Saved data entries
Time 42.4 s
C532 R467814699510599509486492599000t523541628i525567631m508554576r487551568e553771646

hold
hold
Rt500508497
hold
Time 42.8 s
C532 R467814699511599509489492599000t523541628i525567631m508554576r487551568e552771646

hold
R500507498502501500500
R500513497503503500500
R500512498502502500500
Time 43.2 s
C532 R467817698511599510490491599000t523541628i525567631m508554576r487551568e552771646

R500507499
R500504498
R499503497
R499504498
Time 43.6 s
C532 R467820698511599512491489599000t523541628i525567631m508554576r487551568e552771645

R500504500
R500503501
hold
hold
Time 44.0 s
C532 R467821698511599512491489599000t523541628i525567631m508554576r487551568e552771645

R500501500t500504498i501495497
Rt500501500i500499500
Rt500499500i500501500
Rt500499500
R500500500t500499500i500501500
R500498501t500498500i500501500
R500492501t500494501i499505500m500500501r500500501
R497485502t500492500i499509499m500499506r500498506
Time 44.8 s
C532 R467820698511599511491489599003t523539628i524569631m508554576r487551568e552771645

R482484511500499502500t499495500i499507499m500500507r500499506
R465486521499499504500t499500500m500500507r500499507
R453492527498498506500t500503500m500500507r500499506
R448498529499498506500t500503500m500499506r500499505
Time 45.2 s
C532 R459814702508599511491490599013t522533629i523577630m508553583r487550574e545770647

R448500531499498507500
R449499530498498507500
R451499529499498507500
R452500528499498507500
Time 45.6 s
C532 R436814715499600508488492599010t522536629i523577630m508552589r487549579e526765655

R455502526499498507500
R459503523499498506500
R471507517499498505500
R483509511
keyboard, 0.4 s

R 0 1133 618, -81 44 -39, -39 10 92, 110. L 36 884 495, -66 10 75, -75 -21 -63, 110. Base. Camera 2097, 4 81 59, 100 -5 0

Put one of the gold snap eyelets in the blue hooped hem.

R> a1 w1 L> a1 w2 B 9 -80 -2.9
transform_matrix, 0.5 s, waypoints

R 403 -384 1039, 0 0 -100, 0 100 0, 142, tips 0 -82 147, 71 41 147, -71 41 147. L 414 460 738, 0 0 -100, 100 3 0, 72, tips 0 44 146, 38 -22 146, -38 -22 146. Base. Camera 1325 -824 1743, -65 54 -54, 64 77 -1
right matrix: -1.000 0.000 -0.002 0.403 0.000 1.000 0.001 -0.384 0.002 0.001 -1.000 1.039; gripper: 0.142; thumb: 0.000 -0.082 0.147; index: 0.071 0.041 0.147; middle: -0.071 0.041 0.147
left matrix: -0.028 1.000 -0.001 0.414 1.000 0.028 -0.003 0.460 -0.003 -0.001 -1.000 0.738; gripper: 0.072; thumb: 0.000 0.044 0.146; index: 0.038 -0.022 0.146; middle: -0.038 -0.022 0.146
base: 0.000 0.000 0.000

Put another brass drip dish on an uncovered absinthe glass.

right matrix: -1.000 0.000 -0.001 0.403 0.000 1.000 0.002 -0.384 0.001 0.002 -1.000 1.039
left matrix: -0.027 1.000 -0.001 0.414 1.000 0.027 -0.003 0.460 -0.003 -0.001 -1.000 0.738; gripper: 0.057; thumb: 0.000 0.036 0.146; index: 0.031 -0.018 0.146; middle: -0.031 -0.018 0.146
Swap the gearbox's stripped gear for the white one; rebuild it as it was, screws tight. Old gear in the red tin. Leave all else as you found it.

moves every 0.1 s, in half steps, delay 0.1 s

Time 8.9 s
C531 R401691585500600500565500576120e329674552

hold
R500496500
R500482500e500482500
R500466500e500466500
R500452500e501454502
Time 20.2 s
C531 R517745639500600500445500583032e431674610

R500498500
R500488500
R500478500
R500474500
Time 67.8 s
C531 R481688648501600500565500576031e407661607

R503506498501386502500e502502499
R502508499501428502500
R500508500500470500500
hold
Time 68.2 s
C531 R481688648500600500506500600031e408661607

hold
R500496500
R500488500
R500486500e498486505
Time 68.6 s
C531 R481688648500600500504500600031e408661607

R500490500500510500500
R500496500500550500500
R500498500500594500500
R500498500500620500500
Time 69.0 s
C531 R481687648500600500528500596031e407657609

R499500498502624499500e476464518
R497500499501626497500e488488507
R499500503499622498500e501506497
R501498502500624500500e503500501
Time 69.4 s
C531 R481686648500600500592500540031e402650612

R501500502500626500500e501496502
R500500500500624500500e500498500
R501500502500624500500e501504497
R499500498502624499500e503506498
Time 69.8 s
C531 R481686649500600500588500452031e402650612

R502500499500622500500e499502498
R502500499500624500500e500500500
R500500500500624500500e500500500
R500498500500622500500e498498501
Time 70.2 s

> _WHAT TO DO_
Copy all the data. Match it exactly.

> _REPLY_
Time 42.4 s
C532 R467814699510599509486492599000t523541628i525567631m508554576r487551568e553771646

hold
hold
Rt500508497
hold
Time 42.8 s
C532 R467814699511599509489492599000t523541628i525567631m508554576r487551568e552771646

hold
R500507498502501500500
R500513497503503500500
R500512498502502500500
Time 43.2 s
C532 R467817698511599510490491599000t523541628i525567631m508554576r487551568e552771646

R500507499
R500504498
R499503497
R499504498
Time 43.6 s
C532 R467820698511599512491489599000t523541628i525567631m508554576r487551568e552771645

R500504500
R500503501
hold
hold
Time 44.0 s
C532 R467821698511599512491489599000t523541628i525567631m508554576r487551568e552771645

R500501500t500504498i501495497
Rt500501500i500499500
Rt500499500i500501500
Rt500499500
R500500500t500499500i500501500
R500498501t500498500i500501500
R500492501t500494501i499505500m500500501r500500501
R497485502t500492500i499509499m500499506r500498506
Time 44.8 s
C532 R467820698511599511491489599003t523539628i524569631m508554576r487551568e552771645

R482484511500499502500t499495500i499507499m500500507r500499506
R465486521499499504500t499500500m500500507r500499507
R453492527498498506500t500503500m500500507r500499506
R448498529499498506500t500503500m500499506r500499505
Time 45.2 s
C532 R459814702508599511491490599013t522533629i523577630m508553583r487550574e545770647

R448500531499498507500
R449499530498498507500
R451499529499498507500
R452500528499498507500
Time 45.6 s
C532 R436814715499600508488492599010t522536629i523577630m508552589r487549579e526765655

R455502526499498507500
R459503523499498506500
R471507517499498505500
R483509511
keyboard, 0.4 s

R 0 1133 618, -81 44 -39, -39 10 92, 110. L 36 884 495, -66 10 75, -75 -21 -63, 110. Base. Camera 2097, 4 81 59, 100 -5 0

Put one of the gold snap eyelets in the blue hooped hem.

R> a1 w1 L> a1 w2 B 9 -80 -2.9
transform_matrix, 0.5 s, waypoints

R 403 -384 1039, 0 0 -100, 0 100 0, 142, tips 0 -82 147, 71 41 147, -71 41 147. L 414 460 738, 0 0 -100, 100 3 0, 72, tips 0 44 146, 38 -22 146, -38 -22 146. Base. Camera 1325 -824 1743, -65 54 -54, 64 77 -1
right matrix: -1.000 0.000 -0.002 0.403 0.000 1.000 0.001 -0.384 0.002 0.001 -1.000 1.039; gripper: 0.142; thumb: 0.000 -0.082 0.147; index: 0.071 0.041 0.147; middle: -0.071 0.041 0.147
left matrix: -0.028 1.000 -0.001 0.414 1.000 0.028 -0.003 0.460 -0.003 -0.001 -1.000 0.738; gripper: 0.072; thumb: 0.000 0.044 0.146; index: 0.038 -0.022 0.146; middle: -0.038 -0.022 0.146
base: 0.000 0.000 0.000

Put another brass drip dish on an uncovered absinthe glass.

right matrix: -1.000 0.000 -0.001 0.403 0.000 1.000 0.002 -0.384 0.001 0.002 -1.000 1.039
left matrix: -0.027 1.000 -0.001 0.414 1.000 0.027 -0.003 0.460 -0.003 -0.001 -1.000 0.738; gripper: 0.057; thumb: 0.000 0.036 0.146; index: 0.031 -0.018 0.146; middle: -0.031 -0.018 0.146
Swap the gearbox's stripped gear for the white one; rebuild it as it was, screws tight. Old gear in the red tin. Leave all else as you found it.

moves every 0.1 s, in half steps, delay 0.1 s

Time 8.9 s
C531 R401691585500600500565500576120e329674552

hold
R500496500
R500482500e500482500
R500466500e500466500
R500452500e501454502
Time 20.2 s
C531 R517745639500600500445500583032e431674610

R500498500
R500488500
R500478500
R500474500
Time 67.8 s
C531 R481688648501600500565500576031e407661607

R503506498501386502500e502502499
R502508499501428502500
R500508500500470500500
hold
Time 68.2 s
C531 R481688648500600500506500600031e408661607

hold
R500496500
R500488500
R500486500e498486505
Time 68.6 s
C531 R481688648500600500504500600031e408661607

R500490500500510500500
R500496500500550500500
R500498500500594500500
R500498500500620500500
Time 69.0 s
C531 R481687648500600500528500596031e407657609

R499500498502624499500e476464518
R497500499501626497500e488488507
R499500503499622498500e501506497
R501498502500624500500e503500501
Time 69.4 s
C531 R481686648500600500592500540031e402650612

R501500502500626500500e501496502
R500500500500624500500e500498500
R501500502500624500500e501504497
R499500498502624499500e503506498
Time 69.8 s
C531 R481686649500600500588500452031e402650612

R502500499500622500500e499502498
R502500499500624500500e500500500
R500500500500624500500e500500500
R500498500500622500500e498498501
Time 70.2 s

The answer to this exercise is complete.